Does a database have to rebuild its indexes every time a new row is inserted?
And by that token, wouldn't it mean if I was inserting alot, the index would be being rebuilt constantly and therefore less effective/useless for querying?
I'm trying to understand some of this database theory for better database design.
Updates definitely don't require rebuilding the entire index every time you update it (likewise insert and delete).
There's a little bit of overhead to updating entries in an index, but it's reasonably low cost. Most indexes are stored internally as a B+Tree data structure. This data structure was chosen because it allows easy modification.
MySQL also has a further optimization called the Change Buffer. This buffer helps reduce the performance cost of updating indexes by caching changes. That is, you do an INSERT/UPDATE/DELETE that affects an index, and the type of change is recorded in the Change Buffer. The next time you read that index with a query, MySQL reads the Change Buffer as a kind of supplement to the full index.
A good analogy for this might be a published document that periodically publishes "errata" so you need to read both the document and the errata together to understand the current state of the document.
Eventually, the entries in the Change Buffer are gradually merged into the index. This is analogous to the errata being edited into the document for the next time the document is reprinted.
The Change Buffer is used only for secondary indexes. It doesn't do anything for primary key or unique key indexes. Updates to unique indexes can't be deferred, but they still use the B+Tree so they're not so costly.
If you do OPTIMIZE TABLE or some types of ALTER TABLE changes that can't be done in-place, MySQL does rebuild the indexes from scratch. This can be useful to defragment an index after you delete a lot of the table, for example.
Yes, inserting affects them, but it's not as bad as you seem to think. Like most entities in relational databases, indexes are usually created and maintained with an extra amount of space to accommodate for growth, and usually set up to increase that extra amount automatically when index space is nearly exhausted.
Rebuilding the index starts from scratch, and is different from adding entries to the index. Inserting a new row does not result in the rebuild of an index. The new entry gets added in the extra space mentioned above, except for clustered indexes which operate a little differently.
Most DB administrators also do a task called "updating statistics," which updates an internal set of statistics used by the query planner to come up with good query strategies.

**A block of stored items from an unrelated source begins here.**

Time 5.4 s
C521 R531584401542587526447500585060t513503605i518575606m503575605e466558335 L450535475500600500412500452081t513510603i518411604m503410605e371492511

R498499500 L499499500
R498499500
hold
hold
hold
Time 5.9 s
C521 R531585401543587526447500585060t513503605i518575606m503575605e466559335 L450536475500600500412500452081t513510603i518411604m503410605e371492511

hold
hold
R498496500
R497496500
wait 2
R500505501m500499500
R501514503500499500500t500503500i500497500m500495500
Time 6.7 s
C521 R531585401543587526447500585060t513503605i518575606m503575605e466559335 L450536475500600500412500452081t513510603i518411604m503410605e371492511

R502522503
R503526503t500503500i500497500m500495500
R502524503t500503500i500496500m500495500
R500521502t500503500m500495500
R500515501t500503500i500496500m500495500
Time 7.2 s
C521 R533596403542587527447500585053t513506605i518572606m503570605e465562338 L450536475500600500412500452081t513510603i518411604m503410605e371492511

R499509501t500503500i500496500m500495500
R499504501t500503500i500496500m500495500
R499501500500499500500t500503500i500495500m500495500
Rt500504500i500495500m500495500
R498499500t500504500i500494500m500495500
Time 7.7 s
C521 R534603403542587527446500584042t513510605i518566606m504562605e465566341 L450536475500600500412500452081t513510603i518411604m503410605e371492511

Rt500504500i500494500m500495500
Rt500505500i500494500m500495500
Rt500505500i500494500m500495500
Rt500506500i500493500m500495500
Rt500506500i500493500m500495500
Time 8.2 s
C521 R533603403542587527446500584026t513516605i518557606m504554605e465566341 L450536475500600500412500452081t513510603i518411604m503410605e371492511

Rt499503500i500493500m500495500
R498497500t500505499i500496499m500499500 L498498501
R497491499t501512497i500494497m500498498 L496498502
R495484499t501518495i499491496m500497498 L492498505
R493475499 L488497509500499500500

That task, performed as part of maintenance, also helps keep the query optimizer "in tune" with the current state of indexes.
There are enormous numbers of high-quality references on how databases work, both independent sites and those of the publishers of major databases. You literally can make a career out of becoming a database expert. But don't worry too much about your inserts causing troubles. ;) If in doubt, speak to your DBA if you have one.
Does that help address your concerns?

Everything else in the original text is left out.